Excluding surgeries, the episode list includes hospitalization for myocardial infarction, congestive heart failure (CHF), urinary tract infections, exacerbation of chronic obstructive pulmonary disease (CODP), GI hemorrhage, ischemic stroke, and pneumonia. Only are a few episodes are relevant to wound care or hyperbaric patients. These include: cellulitis (“all”), cellulitis in diabetics, cellulitis in non-diabetic patients with a wound, cellulitis in obese non-diabetic patients without a wound, and cellulitis “in all other patients” (sic). I think what we take away from this is that CMS worries a lot about hospitalization for cellulitis and if there was ONE THING we could do to help ourselves, it would be to help any patient we are seeing avoid hospitalization for cellulitis. I will keep that in mind the next time I am waffling about putting a patient on antibiotics since, as far as CMS is concerned, if they are hospitalized for cellulitis, it’s on me.
CMS then determines the total cost of care during an episode and compares it to  the predicted cost of the episode based on aggregate data. This is part of the process of creating the “value based” payment modifier. Costs are also adjusted for patient level of illness using the Hierarchical Classification Coding (HCC) score about which I have blogged about extensively.

Which Practitioner is Responsible for the Costs?

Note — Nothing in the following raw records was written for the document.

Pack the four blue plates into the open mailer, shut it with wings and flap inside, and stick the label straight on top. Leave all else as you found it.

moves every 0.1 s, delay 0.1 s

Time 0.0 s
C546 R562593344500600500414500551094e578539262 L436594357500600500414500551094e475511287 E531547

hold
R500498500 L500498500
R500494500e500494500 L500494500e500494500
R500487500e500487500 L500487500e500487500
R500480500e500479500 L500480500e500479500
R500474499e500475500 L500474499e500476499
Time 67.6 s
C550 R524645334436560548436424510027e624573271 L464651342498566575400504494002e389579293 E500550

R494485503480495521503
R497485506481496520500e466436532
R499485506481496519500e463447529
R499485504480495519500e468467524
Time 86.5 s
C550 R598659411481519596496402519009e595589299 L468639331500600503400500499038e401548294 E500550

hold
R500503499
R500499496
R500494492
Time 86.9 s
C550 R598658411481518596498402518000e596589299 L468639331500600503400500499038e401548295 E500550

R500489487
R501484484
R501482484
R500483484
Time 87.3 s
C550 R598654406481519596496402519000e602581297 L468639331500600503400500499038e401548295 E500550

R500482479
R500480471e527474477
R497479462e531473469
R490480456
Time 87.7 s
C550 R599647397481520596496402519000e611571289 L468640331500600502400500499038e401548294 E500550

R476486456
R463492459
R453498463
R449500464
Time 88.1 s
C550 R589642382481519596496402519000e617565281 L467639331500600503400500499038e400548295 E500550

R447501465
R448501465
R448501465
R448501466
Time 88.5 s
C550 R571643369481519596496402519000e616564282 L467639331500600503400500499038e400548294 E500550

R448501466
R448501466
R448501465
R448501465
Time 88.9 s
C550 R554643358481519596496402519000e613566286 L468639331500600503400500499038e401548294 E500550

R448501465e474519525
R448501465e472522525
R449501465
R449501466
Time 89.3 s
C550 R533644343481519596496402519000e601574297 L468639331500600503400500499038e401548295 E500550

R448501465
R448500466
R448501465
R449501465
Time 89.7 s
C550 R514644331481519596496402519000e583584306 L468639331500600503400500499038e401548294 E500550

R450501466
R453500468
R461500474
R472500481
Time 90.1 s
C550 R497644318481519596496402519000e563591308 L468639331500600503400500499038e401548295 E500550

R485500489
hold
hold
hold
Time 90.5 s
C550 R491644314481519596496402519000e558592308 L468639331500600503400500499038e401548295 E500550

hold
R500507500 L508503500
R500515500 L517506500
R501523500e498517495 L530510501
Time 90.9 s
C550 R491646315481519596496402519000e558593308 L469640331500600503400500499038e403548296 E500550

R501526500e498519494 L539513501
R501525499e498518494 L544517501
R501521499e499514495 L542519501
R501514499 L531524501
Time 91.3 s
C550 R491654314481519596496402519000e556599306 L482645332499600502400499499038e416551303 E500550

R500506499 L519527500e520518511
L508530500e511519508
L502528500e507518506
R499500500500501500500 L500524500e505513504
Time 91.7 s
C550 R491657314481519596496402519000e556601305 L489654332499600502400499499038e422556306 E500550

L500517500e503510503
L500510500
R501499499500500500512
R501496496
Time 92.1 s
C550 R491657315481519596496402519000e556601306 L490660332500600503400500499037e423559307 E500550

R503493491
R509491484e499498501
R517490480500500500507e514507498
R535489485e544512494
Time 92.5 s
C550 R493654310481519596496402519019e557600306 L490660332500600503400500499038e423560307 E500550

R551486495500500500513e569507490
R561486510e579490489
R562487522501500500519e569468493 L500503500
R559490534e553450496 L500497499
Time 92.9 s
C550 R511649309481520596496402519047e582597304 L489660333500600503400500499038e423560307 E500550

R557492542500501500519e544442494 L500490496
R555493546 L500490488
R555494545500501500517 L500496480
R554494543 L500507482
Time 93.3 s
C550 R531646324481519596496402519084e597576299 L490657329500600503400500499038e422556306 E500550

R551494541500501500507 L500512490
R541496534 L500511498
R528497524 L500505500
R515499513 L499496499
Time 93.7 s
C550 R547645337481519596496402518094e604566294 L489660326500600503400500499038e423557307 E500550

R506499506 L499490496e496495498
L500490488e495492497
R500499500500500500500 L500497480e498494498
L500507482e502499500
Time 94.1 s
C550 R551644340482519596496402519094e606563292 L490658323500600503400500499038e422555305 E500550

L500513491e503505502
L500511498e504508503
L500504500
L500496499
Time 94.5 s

With all the practitioners involved in the patient’s care during an episode, how does CMS decide who is responsible for the cost of the episode? For Acute Condition episodes, the “most responsible” clinician is the one who billed at least 30% of the inpatient Evaluation and Management (E&M) visits during the trigger event. For Procedural episodes, the “responsible clinician” is the clinician whose Tax Identification Number (TIN) is listed on the claim as having performed the specified operation.
For patients receiving HBOT who are subsequently hospitalized for any reason, the responsible clinician is the practitioner who provided the plurality of visits over the episode. Wound and hyperbaric medicine physicians often see complex patients weekly or even daily. Because of the frequency of a patient’s outpatient visits to the wound or hyperbaric medicine physician, those doctors are being held responsible for the costs associated with the patient’s hospitalization. In other words, if you are treating a diabetic patient who has a heart attack, you are responsible for the costs associated with treating the heart attack.
Key Point: The entire cost of an episode of care is attributed to the doctor who saw the patient most frequently, that is nearly ALWAYS the wound care and hyperbaric medicine practitioner. (It is possible that the new “patient relationship” codes will help with this but it’s not clear how they will be used.)